Sharon McDonnell is seeing a new public health crisis unfold in West Africa: droves of patients without Ebola who are turned away from medical facilities.
The Maine-based epidemiologist, who is in Liberia with the International Rescue Committee, says things are much better now than they were two months ago when she first visited Liberia. The hospital where she is based, Redemption Hospital in New Kru Town, Liberia, has recently reopened after shutting down in October.
The Ebola outbreak is no longer on front pages, but the onslaught of cases hasn't stopped: McDonnell estimates there have been more 400 new cases in the last 21 days. Since being forced to close in October, Redemption Hospital has recently reopened, and is still figuring out how to manage the basics, like finding extension cords for oxygen tanks or cables for Internet access.

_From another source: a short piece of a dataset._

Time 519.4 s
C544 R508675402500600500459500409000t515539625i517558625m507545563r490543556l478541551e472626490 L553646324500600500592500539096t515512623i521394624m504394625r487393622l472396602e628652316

McDonnell has recognized an overlooked consequence of the Ebola outbreak: Ignoring the welfare of people who are sick or injured from something other than Ebola. "For every Ebola case that's in the outbreak, there is a ten-times greater outbreak of [a] non-Ebola disease that was completely unable to be seen because the health facilities in the entire city were closed," McDonnell says.
There are thousands of patients whom Redemption Hospital has made second priority: women in labor, cancer patients, heart attack victims, sufferers of malaria and typhoid.
Many who are desperate for treatment have learned how to game the system. A young pregnant girl recently lied about whether she had contact with Ebola victims. As a result, seven healthcare workers had to go into quarantine for three weeks. "We can't take many more of those without decimating our staff," McDonnell says.
The big trick is isolating Ebola cases from all of the other patients. "Almost every child that comes to a health center in Africa has symptoms that sound exactly like Ebola," McDonnell says. "Trying to distinguish those and still give care to people who need it — and separate those who have Ebola from not Ebola — is a huge undertaking."
Screening Ebola from non-Ebola patients requires patience. Health workers screen patients at the entrance to the health facility, cleaning them off with a chlorine solution, taking their temperature and asking a series of questions. The screening process makes the hospital feel like a prison, McDonnell says, or a fortress against infection. And that fortress screens out many needy patients, cutting off access to a hospital that normally sees 187,000 patients a year.
McDonnell grapples with balance between protecting her staff and neglecting patients in need of treatment. "We want to keep things safe. But safe is not pregnant women dying outside our gates, either."